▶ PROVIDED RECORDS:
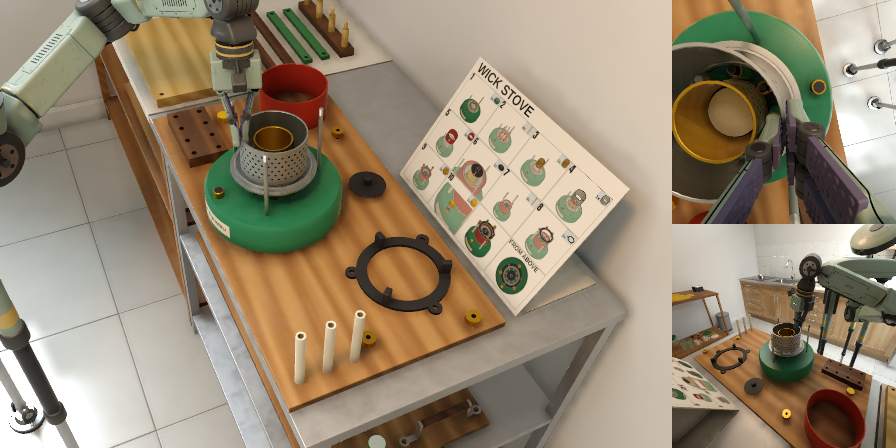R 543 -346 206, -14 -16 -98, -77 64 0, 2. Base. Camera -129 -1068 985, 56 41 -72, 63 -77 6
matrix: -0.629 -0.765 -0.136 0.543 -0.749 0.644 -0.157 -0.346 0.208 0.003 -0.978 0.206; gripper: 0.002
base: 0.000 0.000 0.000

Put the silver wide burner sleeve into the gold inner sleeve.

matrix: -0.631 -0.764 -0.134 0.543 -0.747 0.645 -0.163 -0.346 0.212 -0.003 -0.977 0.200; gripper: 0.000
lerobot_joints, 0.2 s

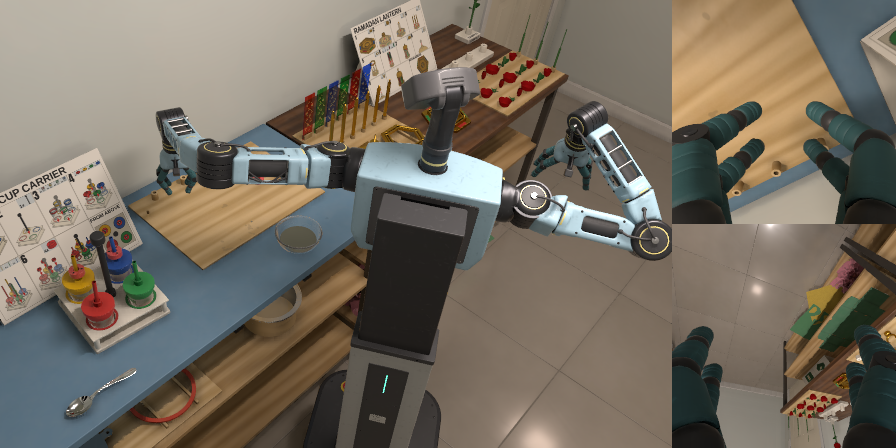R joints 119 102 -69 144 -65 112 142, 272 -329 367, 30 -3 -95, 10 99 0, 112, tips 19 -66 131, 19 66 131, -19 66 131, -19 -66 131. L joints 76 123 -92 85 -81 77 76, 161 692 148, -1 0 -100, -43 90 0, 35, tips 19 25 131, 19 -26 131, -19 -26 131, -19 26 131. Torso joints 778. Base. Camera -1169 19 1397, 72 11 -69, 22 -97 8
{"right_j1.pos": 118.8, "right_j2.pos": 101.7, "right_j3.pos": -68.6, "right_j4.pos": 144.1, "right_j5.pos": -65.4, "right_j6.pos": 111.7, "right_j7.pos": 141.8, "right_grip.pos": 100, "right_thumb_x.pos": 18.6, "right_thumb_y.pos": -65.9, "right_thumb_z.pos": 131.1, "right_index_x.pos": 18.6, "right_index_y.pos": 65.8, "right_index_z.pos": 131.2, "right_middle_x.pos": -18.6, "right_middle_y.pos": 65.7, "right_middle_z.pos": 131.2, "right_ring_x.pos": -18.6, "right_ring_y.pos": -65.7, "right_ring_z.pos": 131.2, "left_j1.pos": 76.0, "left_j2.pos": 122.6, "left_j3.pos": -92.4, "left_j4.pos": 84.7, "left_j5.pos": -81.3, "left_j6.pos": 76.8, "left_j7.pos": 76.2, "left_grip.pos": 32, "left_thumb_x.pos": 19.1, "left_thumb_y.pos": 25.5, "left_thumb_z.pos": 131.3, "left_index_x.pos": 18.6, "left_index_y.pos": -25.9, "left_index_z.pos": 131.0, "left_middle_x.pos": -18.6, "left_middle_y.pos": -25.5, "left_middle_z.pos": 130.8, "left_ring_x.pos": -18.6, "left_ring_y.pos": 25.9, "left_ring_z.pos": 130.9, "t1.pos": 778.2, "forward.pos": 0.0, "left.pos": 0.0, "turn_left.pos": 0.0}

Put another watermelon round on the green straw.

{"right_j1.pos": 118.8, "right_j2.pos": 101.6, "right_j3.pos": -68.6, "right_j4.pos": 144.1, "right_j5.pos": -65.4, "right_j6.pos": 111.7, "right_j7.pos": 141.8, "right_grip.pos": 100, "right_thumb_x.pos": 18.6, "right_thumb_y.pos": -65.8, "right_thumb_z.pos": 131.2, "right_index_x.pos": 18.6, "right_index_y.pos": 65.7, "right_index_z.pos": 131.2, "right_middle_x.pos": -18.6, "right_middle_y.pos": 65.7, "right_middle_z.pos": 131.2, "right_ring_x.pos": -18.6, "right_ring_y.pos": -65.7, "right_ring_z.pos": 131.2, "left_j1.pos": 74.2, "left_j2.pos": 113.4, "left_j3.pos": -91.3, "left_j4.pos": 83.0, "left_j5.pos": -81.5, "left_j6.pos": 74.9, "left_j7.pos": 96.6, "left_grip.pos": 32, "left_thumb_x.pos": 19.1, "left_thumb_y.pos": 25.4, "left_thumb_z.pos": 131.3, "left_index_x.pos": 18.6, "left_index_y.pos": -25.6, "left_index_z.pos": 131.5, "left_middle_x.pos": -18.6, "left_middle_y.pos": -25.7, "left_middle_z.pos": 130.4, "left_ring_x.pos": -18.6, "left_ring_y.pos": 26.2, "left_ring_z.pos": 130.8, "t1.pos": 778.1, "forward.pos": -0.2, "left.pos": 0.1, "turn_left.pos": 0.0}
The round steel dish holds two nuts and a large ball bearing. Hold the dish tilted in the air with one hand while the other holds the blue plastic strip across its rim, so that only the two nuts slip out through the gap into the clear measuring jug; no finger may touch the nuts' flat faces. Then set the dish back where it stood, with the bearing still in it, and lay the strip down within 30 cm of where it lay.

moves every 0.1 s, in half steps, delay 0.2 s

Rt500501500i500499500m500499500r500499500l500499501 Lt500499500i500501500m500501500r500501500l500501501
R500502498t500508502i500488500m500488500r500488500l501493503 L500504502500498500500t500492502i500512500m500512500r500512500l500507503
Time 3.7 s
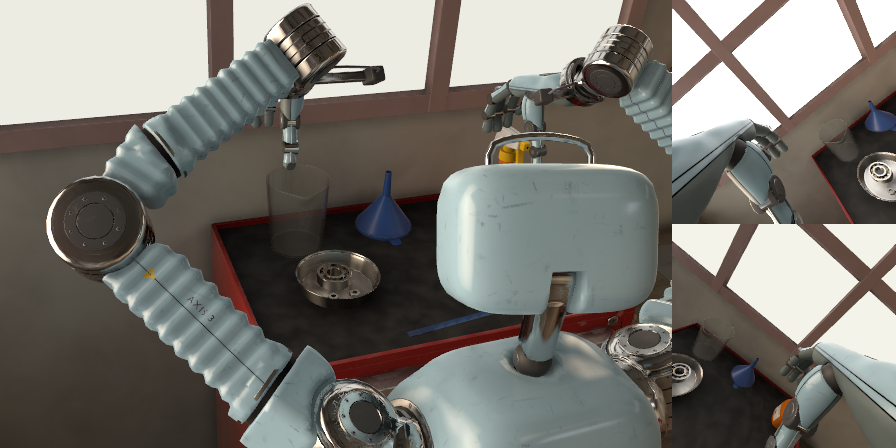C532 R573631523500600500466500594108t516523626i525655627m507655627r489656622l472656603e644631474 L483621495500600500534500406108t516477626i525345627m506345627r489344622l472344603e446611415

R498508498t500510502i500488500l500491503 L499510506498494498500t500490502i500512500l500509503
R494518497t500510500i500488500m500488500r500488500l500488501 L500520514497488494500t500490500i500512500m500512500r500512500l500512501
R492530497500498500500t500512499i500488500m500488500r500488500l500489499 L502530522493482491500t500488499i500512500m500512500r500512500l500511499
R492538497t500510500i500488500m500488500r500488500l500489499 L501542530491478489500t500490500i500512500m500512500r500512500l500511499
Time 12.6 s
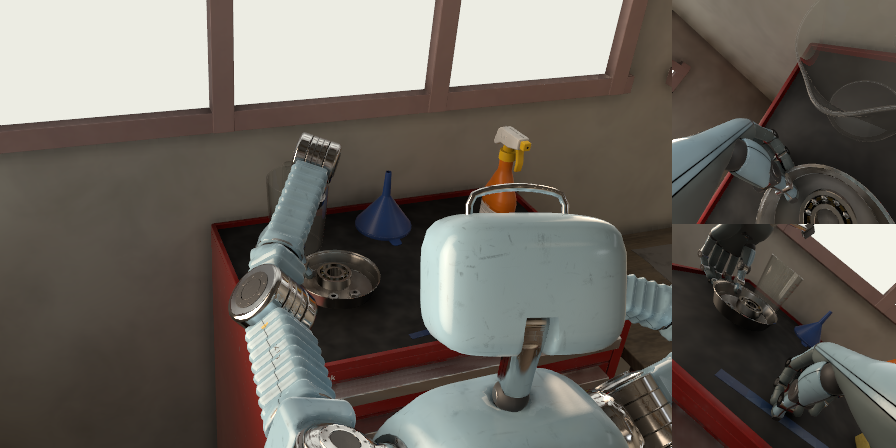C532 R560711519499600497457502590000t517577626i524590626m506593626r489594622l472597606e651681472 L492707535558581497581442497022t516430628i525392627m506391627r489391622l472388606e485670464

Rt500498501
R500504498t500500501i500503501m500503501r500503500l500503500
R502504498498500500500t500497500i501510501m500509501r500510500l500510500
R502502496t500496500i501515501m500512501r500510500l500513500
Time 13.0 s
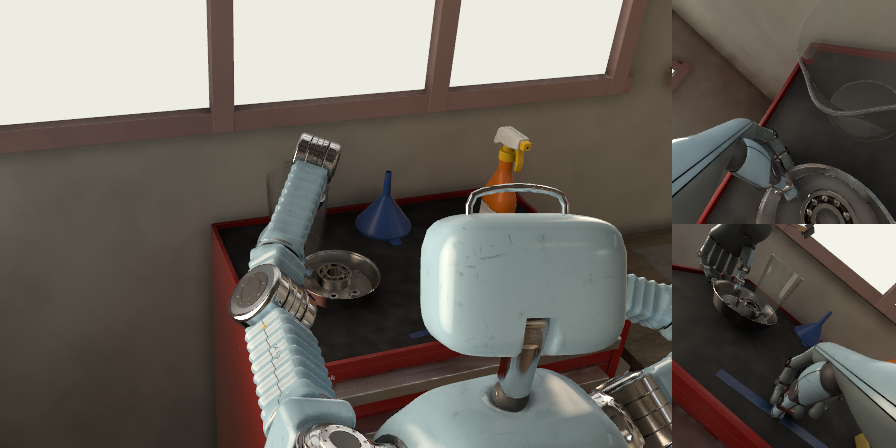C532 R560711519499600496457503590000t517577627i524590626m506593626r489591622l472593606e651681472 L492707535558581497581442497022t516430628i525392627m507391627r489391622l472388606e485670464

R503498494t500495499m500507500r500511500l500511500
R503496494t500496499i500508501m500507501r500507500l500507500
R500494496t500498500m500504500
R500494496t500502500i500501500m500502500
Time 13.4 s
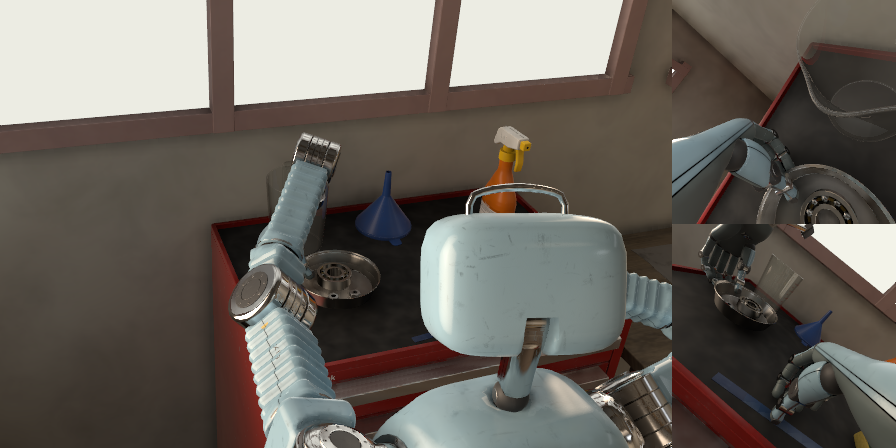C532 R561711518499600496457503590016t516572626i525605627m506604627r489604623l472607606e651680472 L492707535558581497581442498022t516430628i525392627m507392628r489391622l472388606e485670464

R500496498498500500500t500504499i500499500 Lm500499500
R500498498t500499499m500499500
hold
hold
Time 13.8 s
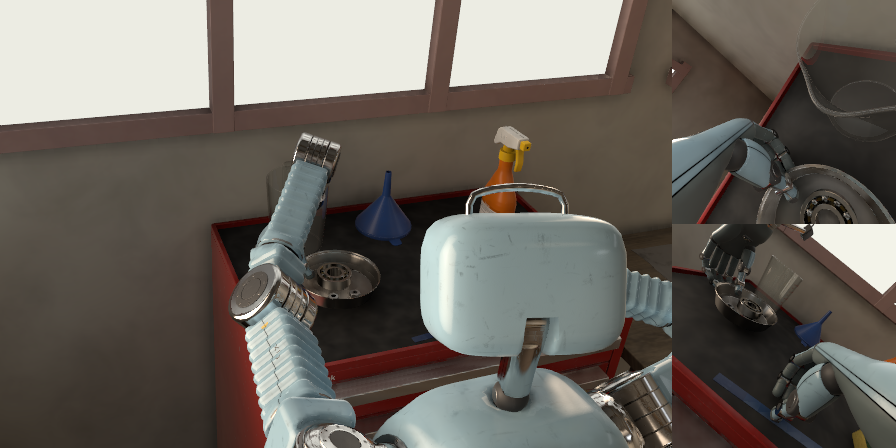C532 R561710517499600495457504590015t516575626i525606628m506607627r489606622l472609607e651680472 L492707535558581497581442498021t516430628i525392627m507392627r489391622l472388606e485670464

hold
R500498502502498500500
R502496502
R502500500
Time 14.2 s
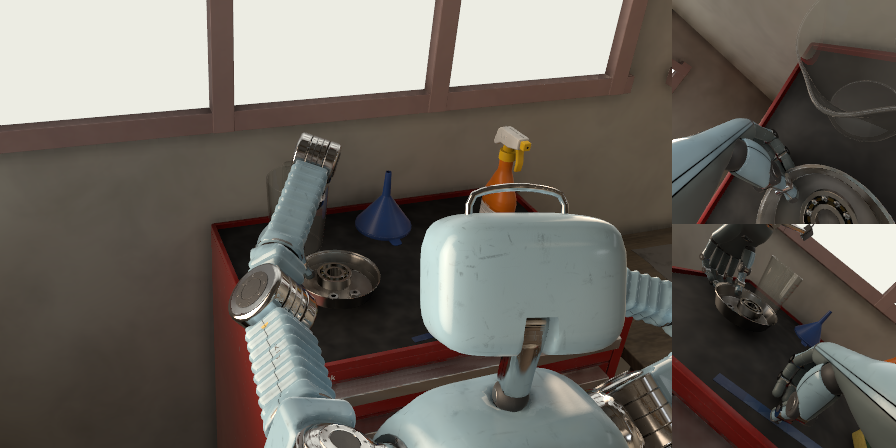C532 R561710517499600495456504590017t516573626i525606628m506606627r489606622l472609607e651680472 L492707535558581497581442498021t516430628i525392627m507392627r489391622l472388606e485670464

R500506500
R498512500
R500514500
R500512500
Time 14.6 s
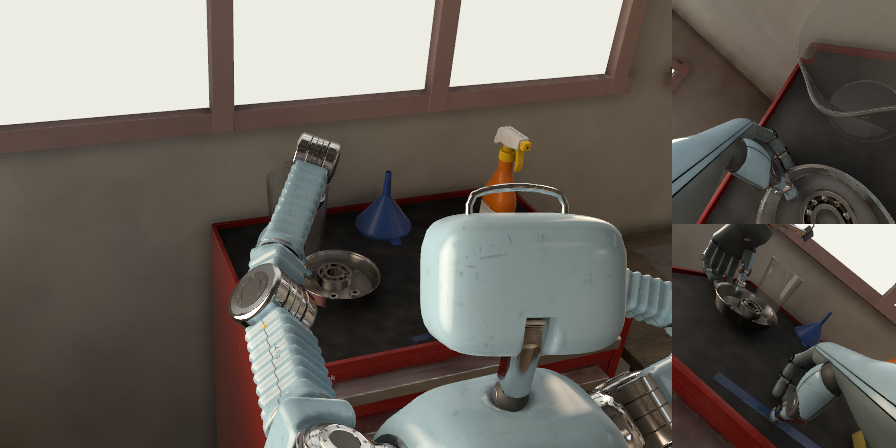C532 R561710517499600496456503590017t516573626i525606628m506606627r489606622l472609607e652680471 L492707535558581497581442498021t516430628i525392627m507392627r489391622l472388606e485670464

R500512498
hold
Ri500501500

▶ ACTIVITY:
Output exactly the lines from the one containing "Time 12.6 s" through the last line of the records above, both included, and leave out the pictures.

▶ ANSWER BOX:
Time 12.6 s
C532 R560711519499600497457502590000t517577626i524590626m506593626r489594622l472597606e651681472 L492707535558581497581442497022t516430628i525392627m506391627r489391622l472388606e485670464

Rt500498501
R500504498t500500501i500503501m500503501r500503500l500503500
R502504498498500500500t500497500i501510501m500509501r500510500l500510500
R502502496t500496500i501515501m500512501r500510500l500513500
Time 13.0 s
C532 R560711519499600496457503590000t517577627i524590626m506593626r489591622l472593606e651681472 L492707535558581497581442497022t516430628i525392627m507391627r489391622l472388606e485670464

R503498494t500495499m500507500r500511500l500511500
R503496494t500496499i500508501m500507501r500507500l500507500
R500494496t500498500m500504500
R500494496t500502500i500501500m500502500
Time 13.4 s
C532 R561711518499600496457503590016t516572626i525605627m506604627r489604623l472607606e651680472 L492707535558581497581442498022t516430628i525392627m507392628r489391622l472388606e485670464

R500496498498500500500t500504499i500499500 Lm500499500
R500498498t500499499m500499500
hold
hold
Time 13.8 s
C532 R561710517499600495457504590015t516575626i525606628m506607627r489606622l472609607e651680472 L492707535558581497581442498021t516430628i525392627m507392627r489391622l472388606e485670464

hold
R500498502502498500500
R502496502
R502500500
Time 14.2 s
C532 R561710517499600495456504590017t516573626i525606628m506606627r489606622l472609607e651680472 L492707535558581497581442498021t516430628i525392627m507392627r489391622l472388606e485670464

R500506500
R498512500
R500514500
R500512500
Time 14.6 s
C532 R561710517499600496456503590017t516573626i525606628m506606627r489606622l472609607e652680471 L492707535558581497581442498021t516430628i525392627m507392627r489391622l472388606e485670464

R500512498
hold
Ri500501500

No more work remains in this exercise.